In the present study, preterm lambs were delivered by cesarean section at 131 days gestation, treated with surfactant, and ventilated by one of three approaches: high-frequency oscillatory ventilation, conventional high-rate intermittent mandatory ventilation, or conventional low-rate intermittent mandatory ventilation. The ventilation strategies resulted in equivalent gas exchange without indications of lung injury (11). Therefore, we had the opportunity to study cardiovascular, renal, and endocrine adaptations in a preterm newborn model without dealing with differences in respiratory function. This study uniquely provides the first data available regarding long-term (24 h) integrative cardiovascular, renal, and endocrine postnatal adaptive changes in preterm newborn lambs. The renal results include marked decreases in FENa by 16 h and a notable absence of GFR changes in all groups, with minimal differences among the groups in overall cardiovascular, renal, and endocrine adaptive responses.

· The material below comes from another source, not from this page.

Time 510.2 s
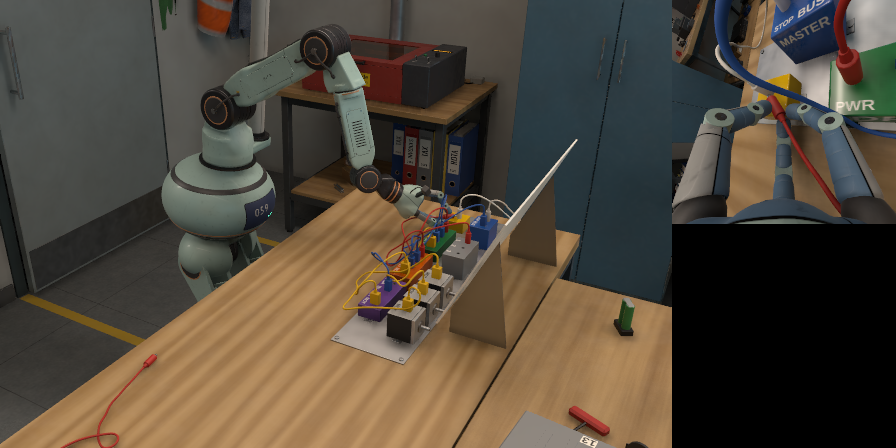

Ventilation pressure-associated increases in intrathoracic pressure may decrease intrathoracic blood volume and cardiac output and activate the renin-angiotensin system, increase catecholamine release, increase AVP release, and increase renal sympathetic tone (8, 31). Thus respiratory therapy with high continuous positive airway pressures in human preterm infants (7, 31) and continuous positive-pressure ventilation in comparison with intermittent positive-pressure ventilation in adult models (8) are effective in decreasing GFR and sodium excretion. Therefore, we hypothesized the wide variations in ventilation pressure currently employed for mechanical ventilation of preterm newborns might affect the overall pattern of preterm cardiovascular, renal, and endocrine adaptations.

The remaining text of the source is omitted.